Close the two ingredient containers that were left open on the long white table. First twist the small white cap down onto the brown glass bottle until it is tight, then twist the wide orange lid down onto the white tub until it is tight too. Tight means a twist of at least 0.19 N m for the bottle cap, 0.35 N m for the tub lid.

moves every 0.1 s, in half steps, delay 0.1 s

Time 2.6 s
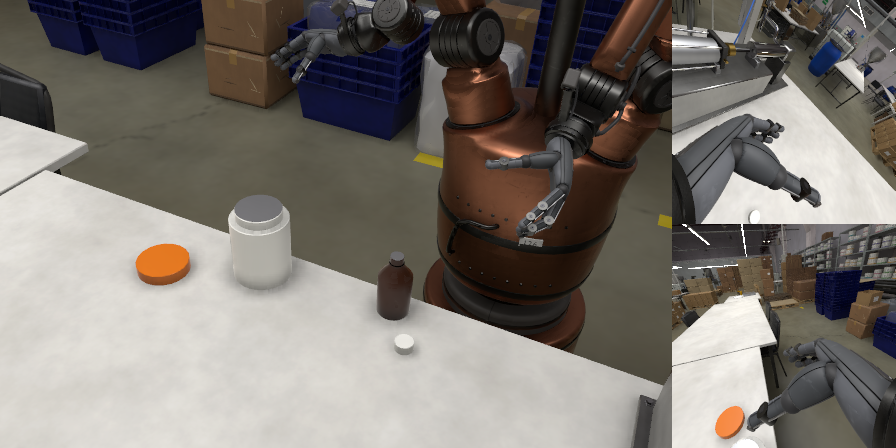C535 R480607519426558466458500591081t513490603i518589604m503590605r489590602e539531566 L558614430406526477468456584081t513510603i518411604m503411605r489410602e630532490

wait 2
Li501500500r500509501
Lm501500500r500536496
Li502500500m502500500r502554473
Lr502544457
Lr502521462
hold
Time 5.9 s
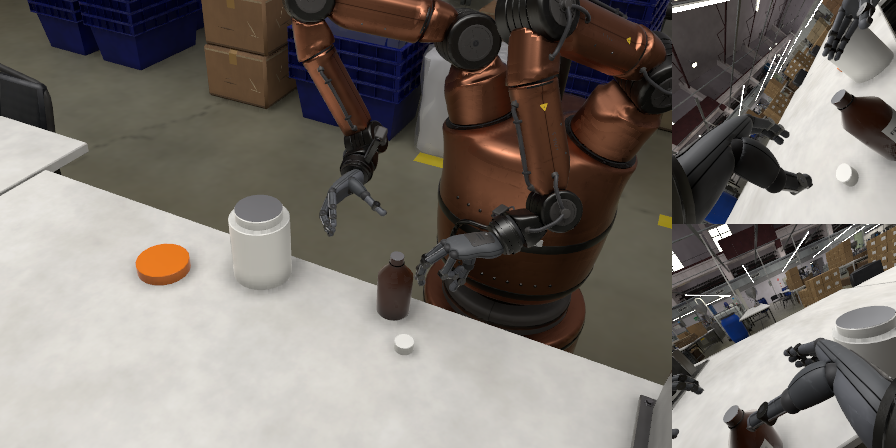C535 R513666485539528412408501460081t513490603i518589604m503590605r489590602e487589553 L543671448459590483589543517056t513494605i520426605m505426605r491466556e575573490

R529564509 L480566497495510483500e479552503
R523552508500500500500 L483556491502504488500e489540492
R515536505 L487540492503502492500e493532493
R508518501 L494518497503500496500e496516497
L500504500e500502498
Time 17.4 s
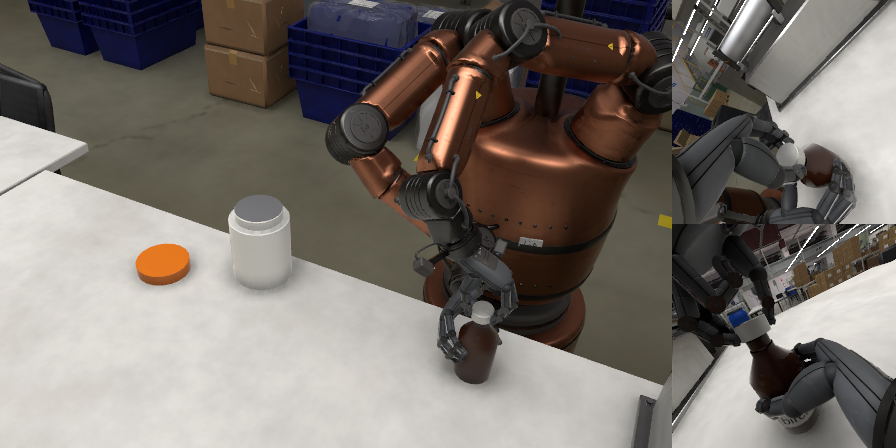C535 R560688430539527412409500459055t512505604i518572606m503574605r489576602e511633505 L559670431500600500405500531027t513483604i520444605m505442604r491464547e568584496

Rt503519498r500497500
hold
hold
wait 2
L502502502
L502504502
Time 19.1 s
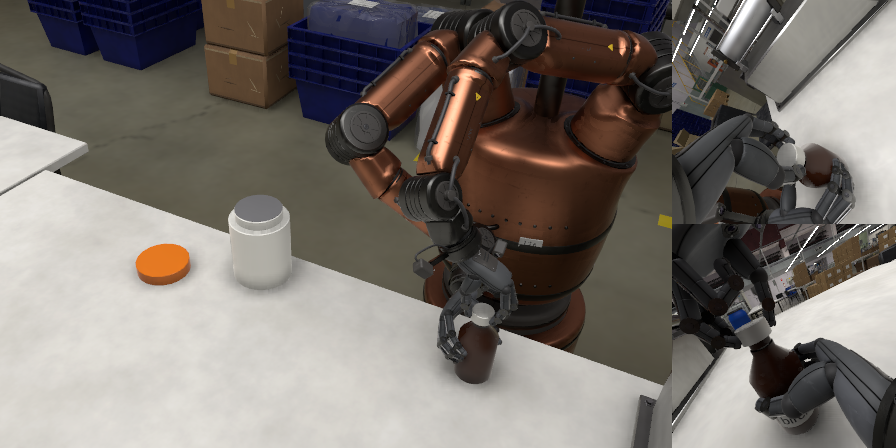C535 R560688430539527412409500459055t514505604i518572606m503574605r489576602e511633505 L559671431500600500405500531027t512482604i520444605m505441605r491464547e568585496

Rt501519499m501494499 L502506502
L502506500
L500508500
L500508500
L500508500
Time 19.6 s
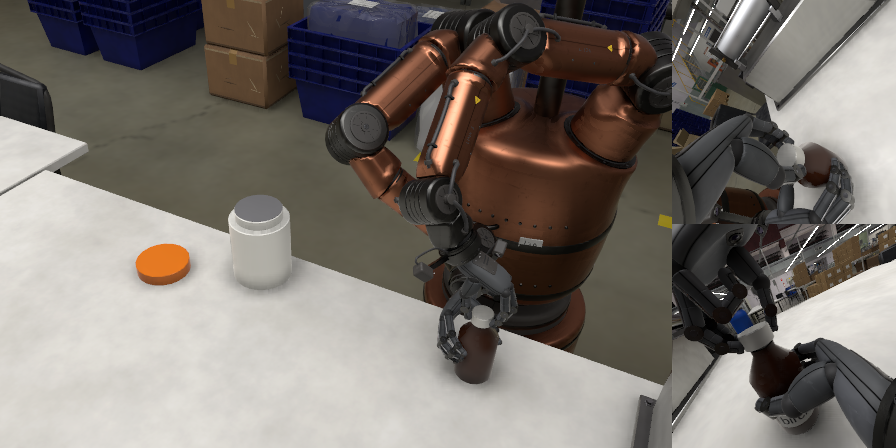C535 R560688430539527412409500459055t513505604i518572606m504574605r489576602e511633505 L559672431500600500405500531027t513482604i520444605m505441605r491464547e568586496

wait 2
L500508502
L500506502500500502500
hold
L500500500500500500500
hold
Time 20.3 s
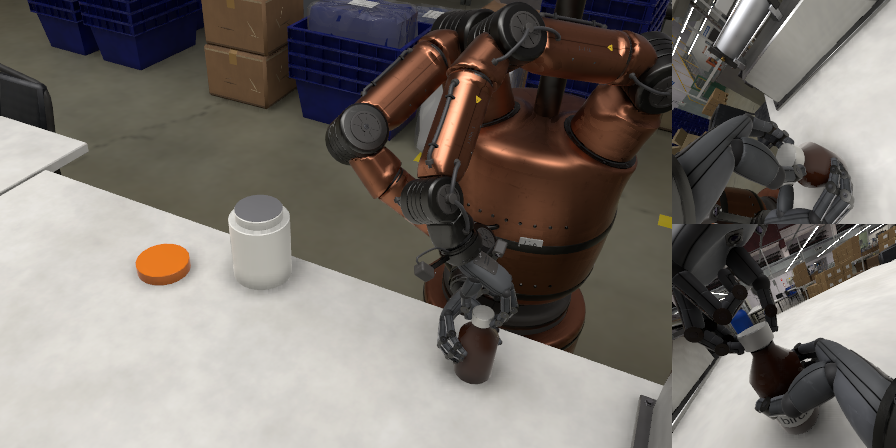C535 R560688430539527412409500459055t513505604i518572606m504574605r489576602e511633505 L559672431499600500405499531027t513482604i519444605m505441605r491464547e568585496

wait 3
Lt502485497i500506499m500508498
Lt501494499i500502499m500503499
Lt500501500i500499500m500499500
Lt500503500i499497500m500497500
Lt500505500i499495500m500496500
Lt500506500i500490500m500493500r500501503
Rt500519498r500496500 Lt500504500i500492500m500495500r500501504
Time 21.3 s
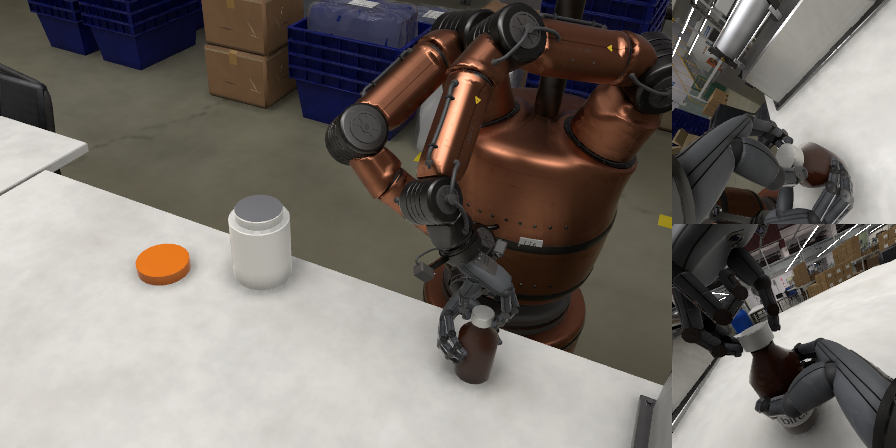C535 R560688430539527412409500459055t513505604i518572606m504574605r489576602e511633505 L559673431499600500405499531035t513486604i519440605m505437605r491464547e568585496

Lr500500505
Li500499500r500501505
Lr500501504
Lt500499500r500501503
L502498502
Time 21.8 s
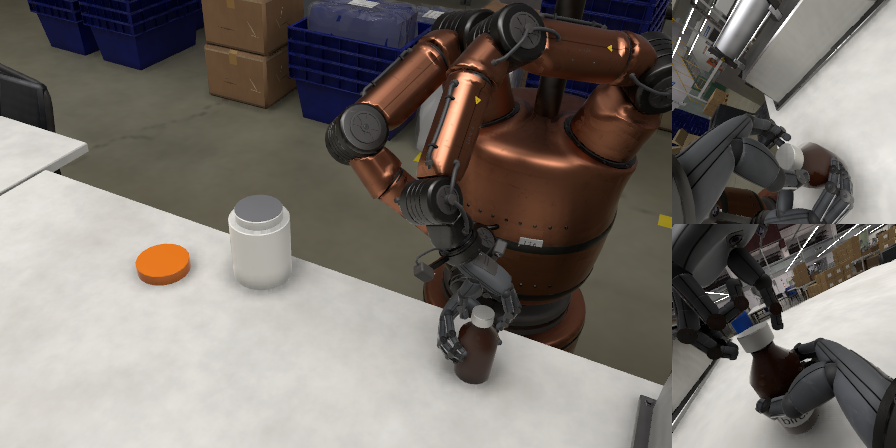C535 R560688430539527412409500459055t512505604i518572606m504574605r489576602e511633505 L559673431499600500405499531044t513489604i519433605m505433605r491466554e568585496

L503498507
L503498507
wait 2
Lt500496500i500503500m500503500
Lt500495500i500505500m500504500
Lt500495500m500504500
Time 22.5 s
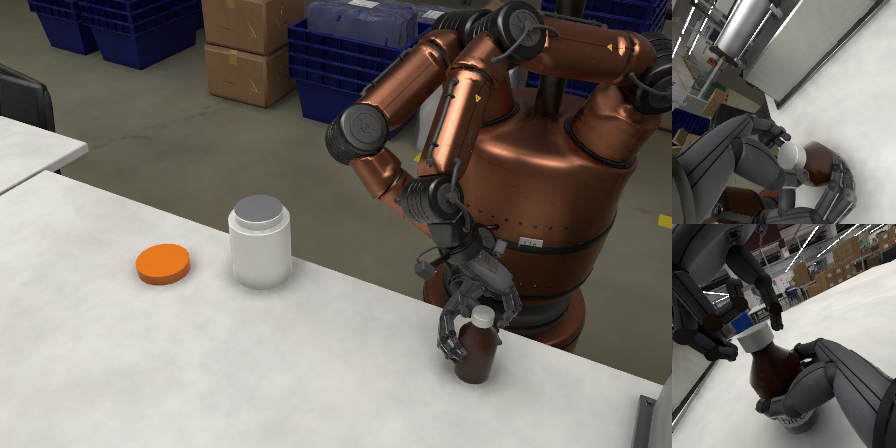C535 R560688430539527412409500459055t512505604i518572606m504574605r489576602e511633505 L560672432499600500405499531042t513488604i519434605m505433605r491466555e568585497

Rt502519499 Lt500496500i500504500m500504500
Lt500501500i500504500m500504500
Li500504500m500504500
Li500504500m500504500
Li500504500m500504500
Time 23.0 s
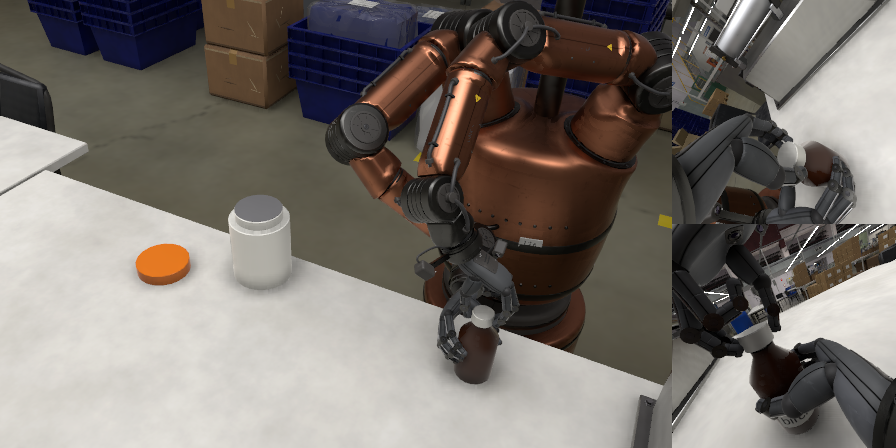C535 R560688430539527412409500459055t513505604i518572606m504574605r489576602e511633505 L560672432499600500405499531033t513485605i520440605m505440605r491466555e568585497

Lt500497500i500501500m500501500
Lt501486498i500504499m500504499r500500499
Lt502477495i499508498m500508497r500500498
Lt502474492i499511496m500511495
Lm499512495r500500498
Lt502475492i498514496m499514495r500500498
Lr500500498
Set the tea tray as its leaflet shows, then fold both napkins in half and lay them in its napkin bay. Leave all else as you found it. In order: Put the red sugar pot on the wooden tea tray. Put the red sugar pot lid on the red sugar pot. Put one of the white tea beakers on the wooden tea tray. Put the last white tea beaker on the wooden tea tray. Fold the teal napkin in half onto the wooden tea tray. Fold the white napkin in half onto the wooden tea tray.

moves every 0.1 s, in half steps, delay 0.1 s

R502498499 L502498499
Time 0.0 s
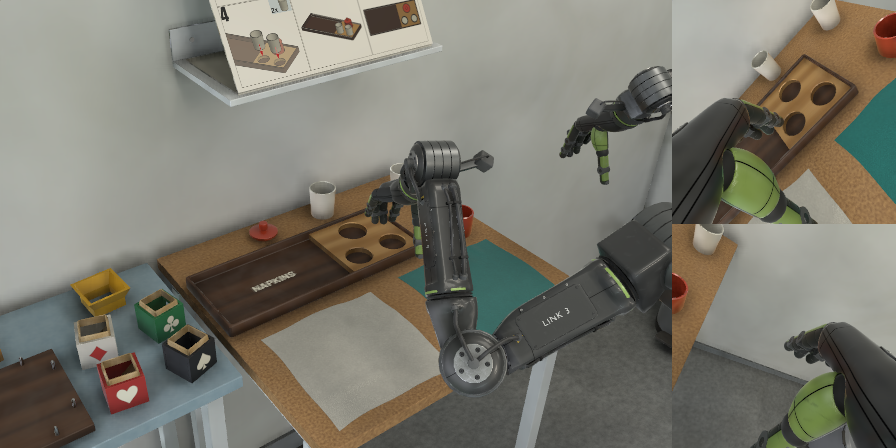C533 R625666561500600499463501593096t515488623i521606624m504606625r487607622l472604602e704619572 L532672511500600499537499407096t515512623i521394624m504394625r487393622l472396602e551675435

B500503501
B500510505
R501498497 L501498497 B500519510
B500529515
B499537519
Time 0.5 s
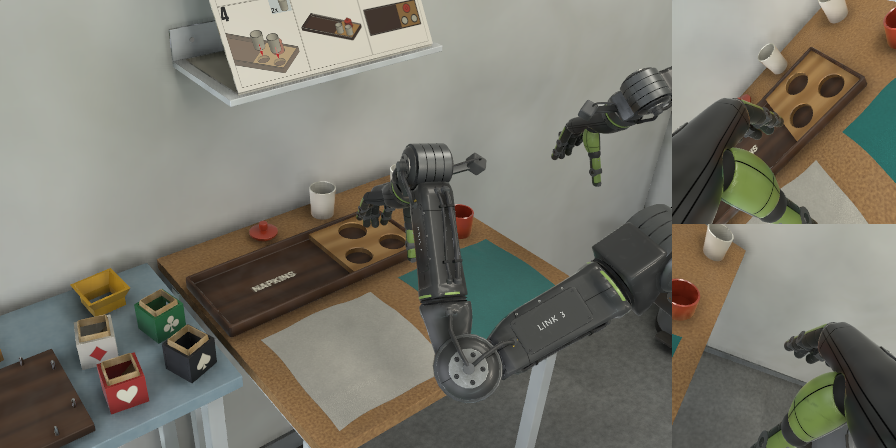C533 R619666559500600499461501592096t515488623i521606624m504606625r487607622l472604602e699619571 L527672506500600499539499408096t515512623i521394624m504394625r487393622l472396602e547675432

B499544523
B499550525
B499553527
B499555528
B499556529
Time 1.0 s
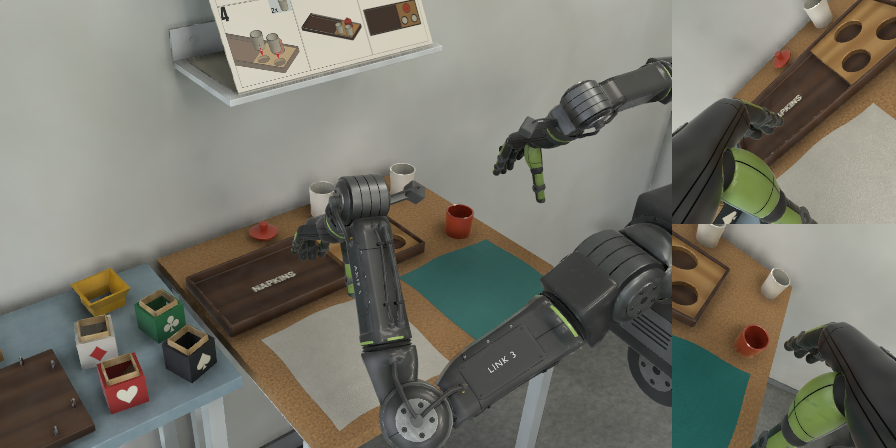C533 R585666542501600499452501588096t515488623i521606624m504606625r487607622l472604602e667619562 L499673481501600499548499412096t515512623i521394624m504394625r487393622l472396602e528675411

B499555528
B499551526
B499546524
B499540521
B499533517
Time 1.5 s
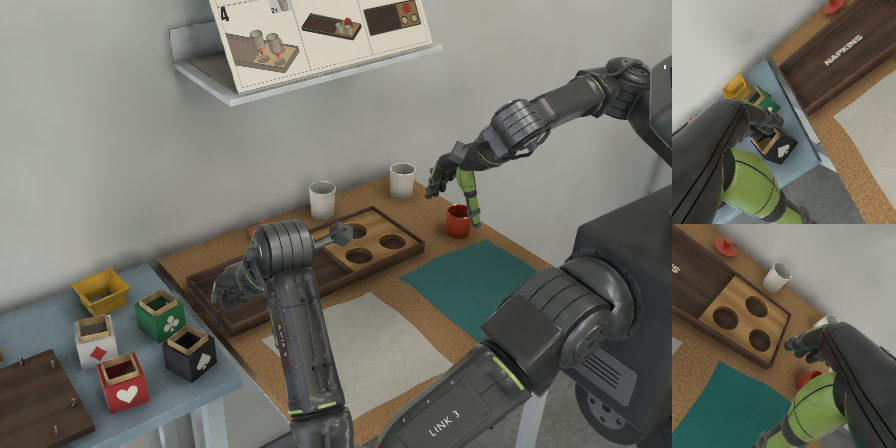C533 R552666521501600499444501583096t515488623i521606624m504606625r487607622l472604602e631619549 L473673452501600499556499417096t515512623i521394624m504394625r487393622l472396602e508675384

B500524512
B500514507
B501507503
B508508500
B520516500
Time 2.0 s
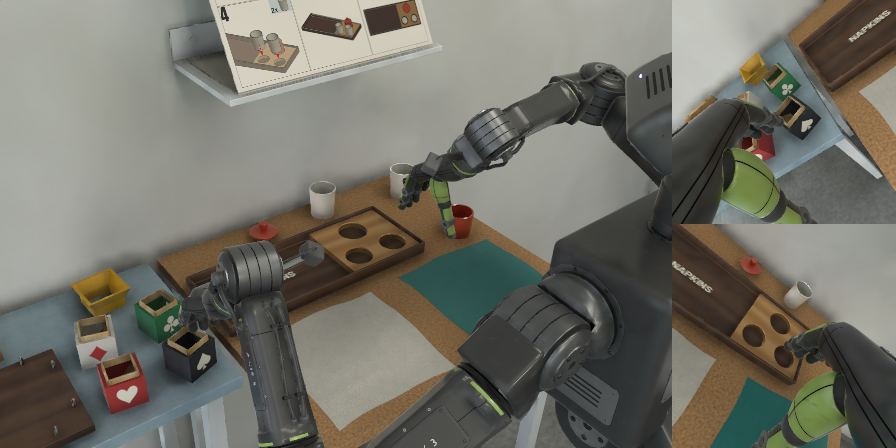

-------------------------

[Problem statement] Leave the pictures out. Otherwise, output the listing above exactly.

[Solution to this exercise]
Close the two ingredient containers that were left open on the long white table. First twist the small white cap down onto the brown glass bottle until it is tight, then twist the wide orange lid down onto the white tub until it is tight too. Tight means a twist of at least 0.19 N m for the bottle cap, 0.35 N m for the tub lid.

moves every 0.1 s, in half steps, delay 0.1 s

Time 2.6 s
C535 R480607519426558466458500591081t513490603i518589604m503590605r489590602e539531566 L558614430406526477468456584081t513510603i518411604m503411605r489410602e630532490

wait 2
Li501500500r500509501
Lm501500500r500536496
Li502500500m502500500r502554473
Lr502544457
Lr502521462
hold
Time 5.9 s
C535 R513666485539528412408501460081t513490603i518589604m503590605r489590602e487589553 L543671448459590483589543517056t513494605i520426605m505426605r491466556e575573490

R529564509 L480566497495510483500e479552503
R523552508500500500500 L483556491502504488500e489540492
R515536505 L487540492503502492500e493532493
R508518501 L494518497503500496500e496516497
L500504500e500502498
Time 17.4 s
C535 R560688430539527412409500459055t512505604i518572606m503574605r489576602e511633505 L559670431500600500405500531027t513483604i520444605m505442604r491464547e568584496

Rt503519498r500497500
hold
hold
wait 2
L502502502
L502504502
Time 19.1 s
C535 R560688430539527412409500459055t514505604i518572606m503574605r489576602e511633505 L559671431500600500405500531027t512482604i520444605m505441605r491464547e568585496

Rt501519499m501494499 L502506502
L502506500
L500508500
L500508500
L500508500
Time 19.6 s
C535 R560688430539527412409500459055t513505604i518572606m504574605r489576602e511633505 L559672431500600500405500531027t513482604i520444605m505441605r491464547e568586496

wait 2
L500508502
L500506502500500502500
hold
L500500500500500500500
hold
Time 20.3 s
C535 R560688430539527412409500459055t513505604i518572606m504574605r489576602e511633505 L559672431499600500405499531027t513482604i519444605m505441605r491464547e568585496

wait 3
Lt502485497i500506499m500508498
Lt501494499i500502499m500503499
Lt500501500i500499500m500499500
Lt500503500i499497500m500497500
Lt500505500i499495500m500496500
Lt500506500i500490500m500493500r500501503
Rt500519498r500496500 Lt500504500i500492500m500495500r500501504
Time 21.3 s
C535 R560688430539527412409500459055t513505604i518572606m504574605r489576602e511633505 L559673431499600500405499531035t513486604i519440605m505437605r491464547e568585496

Lr500500505
Li500499500r500501505
Lr500501504
Lt500499500r500501503
L502498502
Time 21.8 s
C535 R560688430539527412409500459055t512505604i518572606m504574605r489576602e511633505 L559673431499600500405499531044t513489604i519433605m505433605r491466554e568585496

L503498507
L503498507
wait 2
Lt500496500i500503500m500503500
Lt500495500i500505500m500504500
Lt500495500m500504500
Time 22.5 s
C535 R560688430539527412409500459055t512505604i518572606m504574605r489576602e511633505 L560672432499600500405499531042t513488604i519434605m505433605r491466555e568585497

Rt502519499 Lt500496500i500504500m500504500
Lt500501500i500504500m500504500
Li500504500m500504500
Li500504500m500504500
Li500504500m500504500
Time 23.0 s
C535 R560688430539527412409500459055t513505604i518572606m504574605r489576602e511633505 L560672432499600500405499531033t513485605i520440605m505440605r491466555e568585497

Lt500497500i500501500m500501500
Lt501486498i500504499m500504499r500500499
Lt502477495i499508498m500508497r500500498
Lt502474492i499511496m500511495
Lm499512495r500500498
Lt502475492i498514496m499514495r500500498
Lr500500498
Set the tea tray as its leaflet shows, then fold both napkins in half and lay them in its napkin bay. Leave all else as you found it. In order: Put the red sugar pot on the wooden tea tray. Put the red sugar pot lid on the red sugar pot. Put one of the white tea beakers on the wooden tea tray. Put the last white tea beaker on the wooden tea tray. Fold the teal napkin in half onto the wooden tea tray. Fold the white napkin in half onto the wooden tea tray.

moves every 0.1 s, in half steps, delay 0.1 s

R502498499 L502498499
Time 0.0 s
C533 R625666561500600499463501593096t515488623i521606624m504606625r487607622l472604602e704619572 L532672511500600499537499407096t515512623i521394624m504394625r487393622l472396602e551675435

B500503501
B500510505
R501498497 L501498497 B500519510
B500529515
B499537519
Time 0.5 s
C533 R619666559500600499461501592096t515488623i521606624m504606625r487607622l472604602e699619571 L527672506500600499539499408096t515512623i521394624m504394625r487393622l472396602e547675432

B499544523
B499550525
B499553527
B499555528
B499556529
Time 1.0 s
C533 R585666542501600499452501588096t515488623i521606624m504606625r487607622l472604602e667619562 L499673481501600499548499412096t515512623i521394624m504394625r487393622l472396602e528675411

B499555528
B499551526
B499546524
B499540521
B499533517
Time 1.5 s
C533 R552666521501600499444501583096t515488623i521606624m504606625r487607622l472604602e631619549 L473673452501600499556499417096t515512623i521394624m504394625r487393622l472396602e508675384

B500524512
B500514507
B501507503
B508508500
B520516500
Time 2.0 s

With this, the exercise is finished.